Stock market news live updates: Stocks rocked by inflation fears, Dow, Nasdaq, S&P tank by over 2%

Fears of rising inflation hammered Wall Street on Wednesday, with grim consumer price data sparking a sell-off in blue chip and technology shares, while amplifying new concerns about the rebound from COVID-19.

A brutal drop that began early in the week congealed into a third consecutive day of losses. The Dow Jones Industrial Index, S&P 500 Index and Nasdaq all plummeted, closing more than 2% lower on the day. Tech stocks suffering their worst day since March 18, according to Yahoo Finance data, while the Dow had its worst showing since late January.

With a weekend cyber-attack sharply driving up the cost of gas nationwide — while sparking shortages — investors are growing increasingly restive that price pressures may be rousing themselves from an extended slumber. Mounting signs of supply shortages in the face of surging demand threatening to spur a rapid rise in prices.

Those fears crystallized early Wednesday, after the government reported that headline consumer prices surged by a faster than expected 4.2% last month. Excluding food and energy, prices jumped 0.9 percent in April (SA) and are up 3.0 percent over the year.
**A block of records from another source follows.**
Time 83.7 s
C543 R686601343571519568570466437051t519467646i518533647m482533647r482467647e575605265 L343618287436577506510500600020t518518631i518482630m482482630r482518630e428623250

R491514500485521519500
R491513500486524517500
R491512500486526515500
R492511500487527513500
The jitters have surfaced as the U.S. economic recovery — hammered by the COVID-19 pandemic — appears to be quickening. A report from the Labor Department on Tuesday showed job openings reached a record high in March, and a separate survey showed a record proportion of small business owners reported job postings that could not be filled last month.

“It’s not a matter of whether inflation is going to be firming over the next couple of months … it will,” Garrett Melson, a portfolio strategist at Natixis Investment Manager Solutions, told Yahoo Finance on Wednesday.

“The bigger story is whether we’re seeing a persistent and structural shift higher in prices,” he added.

A system-wide disruption following a cyberattack on a key energy pipeline operator has sent gasoline prices higher, accelerating an already upward-moving trend in energy prices as demand for travel and fuel resurges coming out of the COVID-19 pandemic.

The tableau of faster growth and soaring prices complicates the Federal Reserve’s policy of allowing the economy to run hot — and Wall Street’s willingness to take the central bank at its word.

“Regardless of what happens with inflation over the next few months, I believe the Federal Reserve is more focused on the employment part of its dual mandate and will remain accommodative for as long as it takes to ensure the economy returns to full employment,” said Nancy Davis, founder and portfolio manager at Quadratic Capital Management, with roughly $3 billion in assets.

The Fed “has a dual mandate of price stability and maximum employment and I believe the Fed is ready to sacrifice the former to save the latter,” Davis added.

Investors have in turn also been pondering when the Fed might step in and adjust its highly accommodative monetary policies to stave off rising inflation. Many policymakers, however, have remained of the view that the central bank needs to keep rates low and sustain asset purchases at their current, aggressive rate to support the economy, which is still emerging from a worldwide health crisis.